On Fri, Aug 23, 2024 at 11:01:13PM +0100, Mark Brown wrote:
On Fri, Aug 23, 2024 at 04:59:11PM +0100, Catalin Marinas wrote:
On Fri, Aug 23, 2024 at 11:25:30AM +0100, Mark Brown wrote:
We could store either the cap token or the interrupted GCSPR_EL0 (the address below the cap token). It felt more joined up to go with the cap token since notionally signal return is consuming the cap token but either way would work, we could just add an offset when looking at the pointer.
In a hypothetical sigaltshadowstack() scenario, would the cap go on the new signal shadow stack or on the old one? I assume on the new one but in sigcontext we'd save the original GCSPR_EL0. In such hypothetical case, the original GCSPR_EL0 would not need 8 subtracted.
I would have put the token on the old stack since that's what we'd be returning to.
After some more spec reading, your approach makes sense as it matches the GCSSS[12] instructions where the outgoing, rather than incoming, shadow stack is capped. So all good I think. However, a bit more below on the restore order (it's ok but a bit confusing).
This raises interesting questions about what happens if the reason for the signal is that we just overflowed the normal stack (which are among the issues that have got in the way of working out if or how we do something with sigaltshadowstack).
That's not that different from the classic case where we get an error trying to setup the frame. signal_setup_done() handles it by forcing a SIGSEGV. I'd say we do the same here.
I'm not clear what the purpose of the token would be on the new stack, the token basically says "this is somewhere we can sigreturn to", that's not the case for the alternative stack.
Yeah, I thought we have to somehow mark the top of the stack with this token. But looking at the architecture stack switching, it caps the outgoing stack (in our case this would be the interrupted one). So that's settled.
On the patch itself, I think there are some small inconsistencies on how it reads the GCSPR_EL0: preserve_gcs_context() does a gcs_preserve_current_state() and subsequently reads the value from the thread structure. A bit later, gcs_signal_entry() goes for the sysreg directly. I don't think that's a problem even if the thread gets preempted but it would be nice to be consistent. Maybe leave the gcs_preserve_current_state() only a context switch thing. Would it work if we don't touch the thread structure at all in the signal code? We wouldn't deliver a signal in the middle of the switch_to() code. So any value we write in thread struct would be overridden at the next switch.
If GCS is disabled for a guest, we save the GCSPR_EL0 with the cap size subtracted but there's no cap written.

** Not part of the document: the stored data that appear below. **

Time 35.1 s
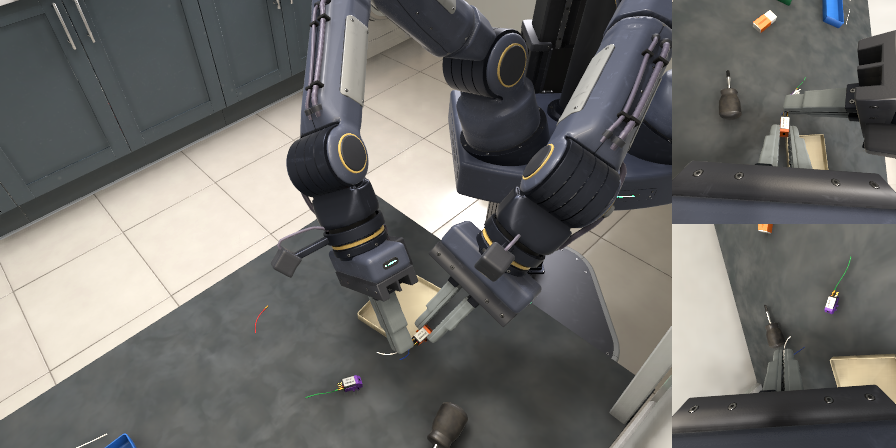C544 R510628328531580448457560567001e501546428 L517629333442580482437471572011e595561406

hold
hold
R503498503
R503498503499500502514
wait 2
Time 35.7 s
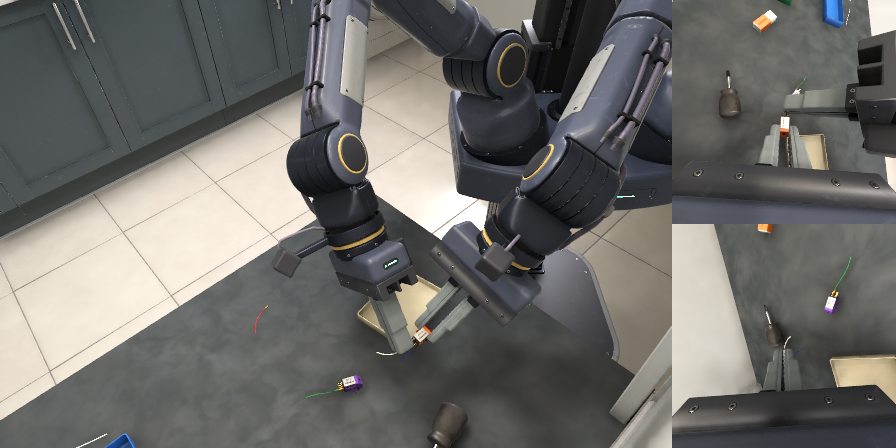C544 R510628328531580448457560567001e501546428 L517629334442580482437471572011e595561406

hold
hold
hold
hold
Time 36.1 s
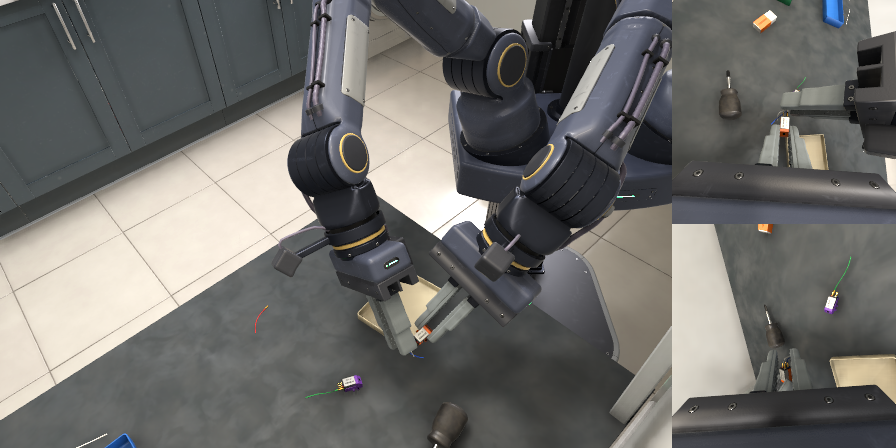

In restore_gcs_context() it doesn't look like we add the cap size back when writing GCSPR_EL0. If GCS is enabled, we do consume the cap and add 8 but otherwise it looks that we keep decreasing GCSPR_EL0. I think we should always subtract the cap size if GCS is enabled. This could could do with some refactoring as I find it hard to follow (not sure exactly how, maybe just comments will do).

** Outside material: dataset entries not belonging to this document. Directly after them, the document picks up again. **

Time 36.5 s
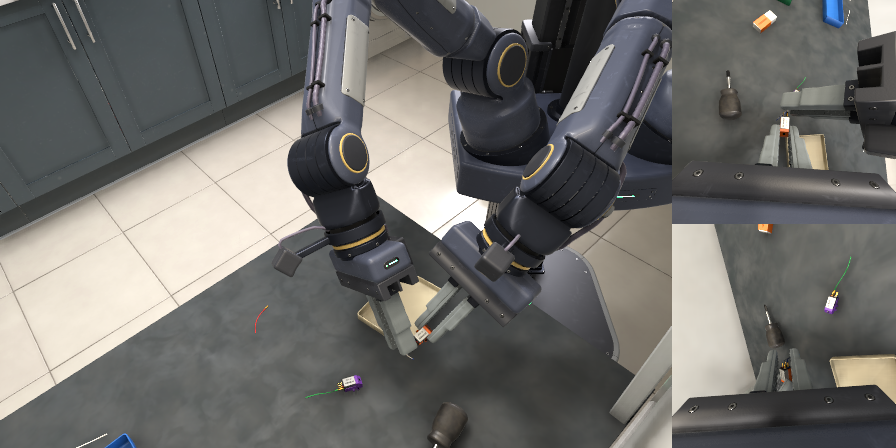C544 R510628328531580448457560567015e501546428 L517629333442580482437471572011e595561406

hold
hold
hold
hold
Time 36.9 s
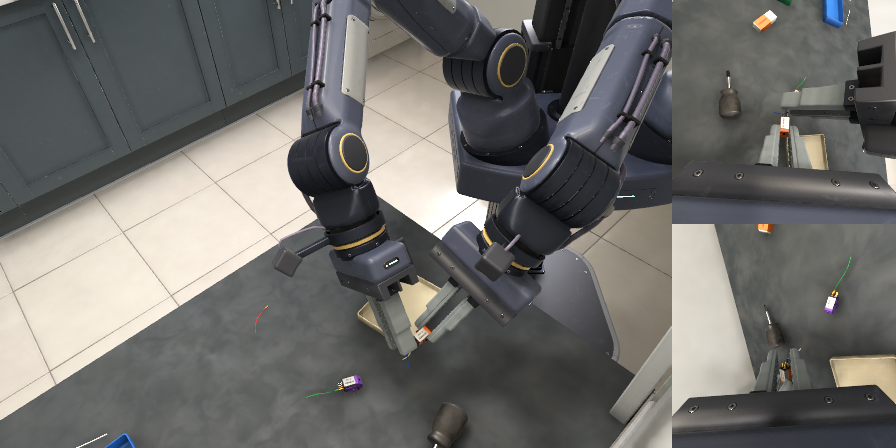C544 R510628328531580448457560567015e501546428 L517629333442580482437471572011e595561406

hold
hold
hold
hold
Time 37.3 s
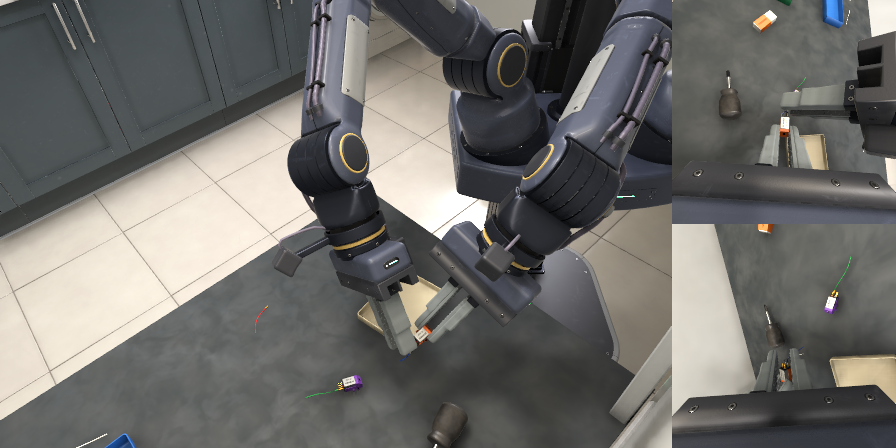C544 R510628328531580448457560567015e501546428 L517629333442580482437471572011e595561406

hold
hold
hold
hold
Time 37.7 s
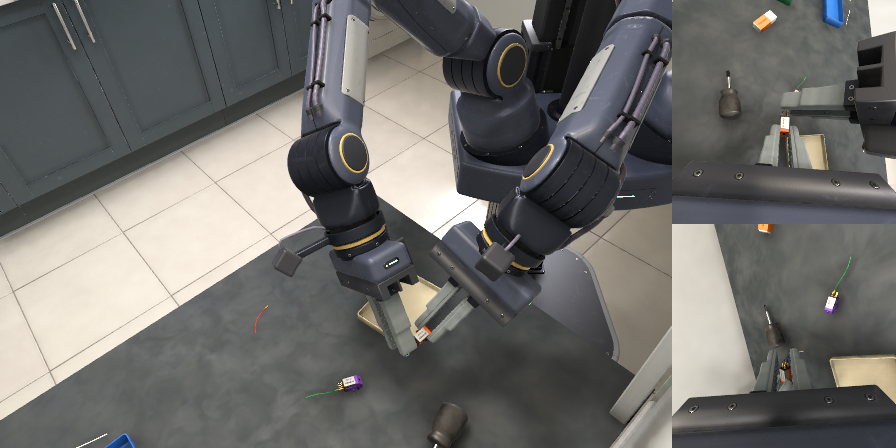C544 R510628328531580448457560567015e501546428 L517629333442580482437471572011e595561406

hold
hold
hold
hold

I'd also keep a single write to GCSPR_EL0 on the return path but I'm ok with two if we need to cope with GCS being disabled but the GCSPR_EL0 still being saved/restored.

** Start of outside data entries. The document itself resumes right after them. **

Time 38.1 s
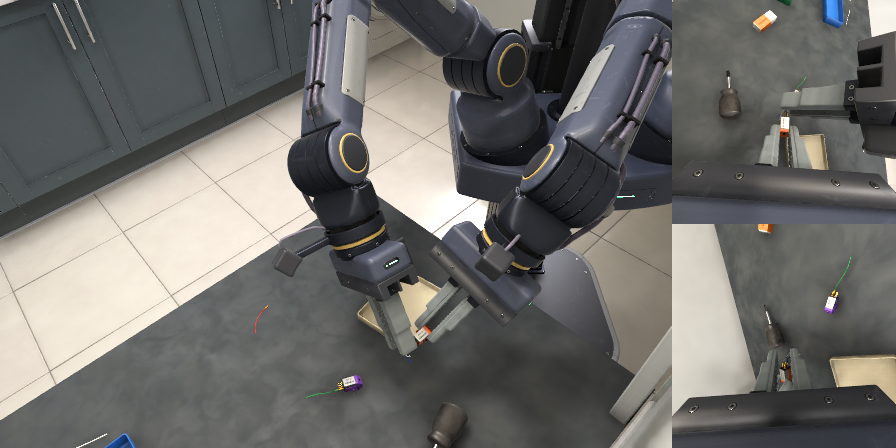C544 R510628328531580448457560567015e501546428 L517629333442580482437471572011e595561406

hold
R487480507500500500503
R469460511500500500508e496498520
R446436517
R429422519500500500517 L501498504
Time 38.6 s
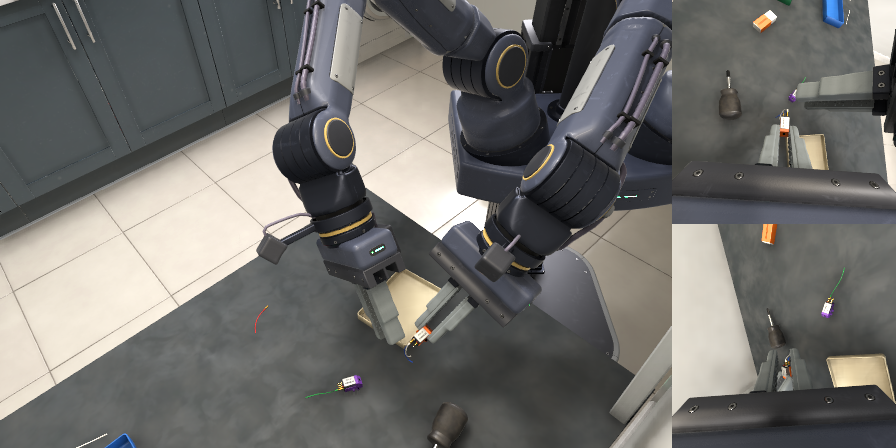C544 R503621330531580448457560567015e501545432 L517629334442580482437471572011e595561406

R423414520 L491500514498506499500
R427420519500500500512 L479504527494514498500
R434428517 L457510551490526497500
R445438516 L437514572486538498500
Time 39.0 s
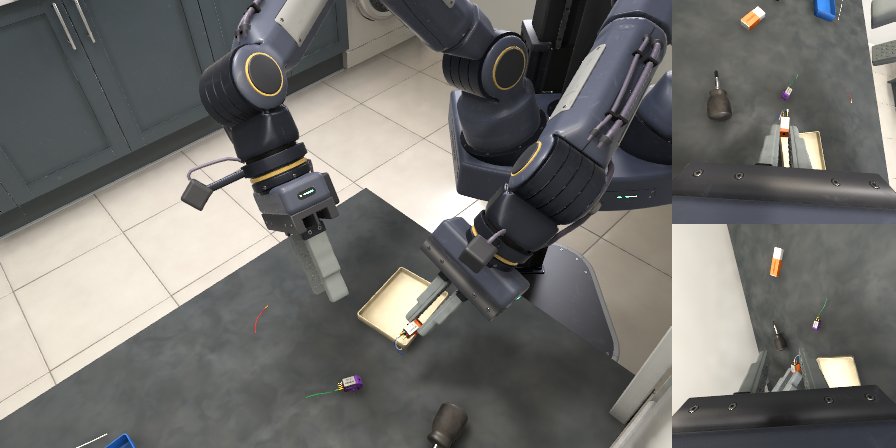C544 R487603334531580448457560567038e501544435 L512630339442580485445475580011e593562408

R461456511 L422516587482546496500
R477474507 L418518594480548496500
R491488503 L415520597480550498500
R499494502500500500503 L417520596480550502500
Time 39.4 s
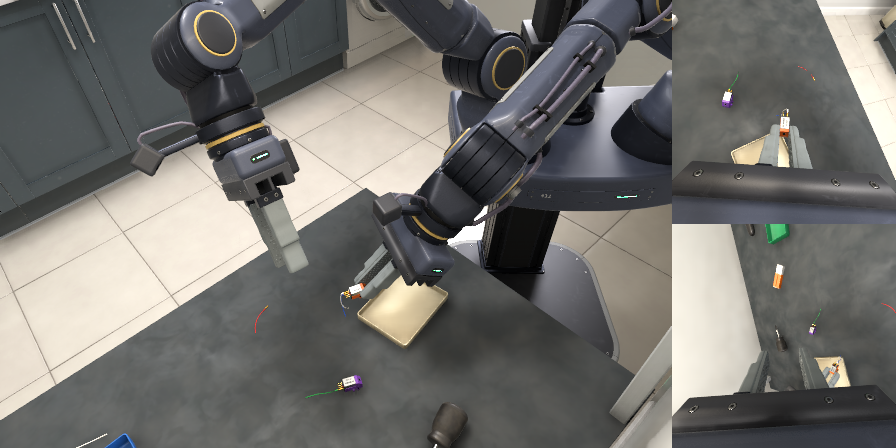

Another aspect for gcs_restore_signal(), I think it makes more sense for the cap to be consumed _after_ restoring the sigcontext since this has the actual gcspr_el0 where we stored the cap and represents the original stack. If we'll get an alternative shadow stack, current GCSPR_EL0 on sigreturn points to that alternative shadow stack rather than the original one. That's what confused me when reviewing the patch and I thought the cap goes to the top of the signal stack.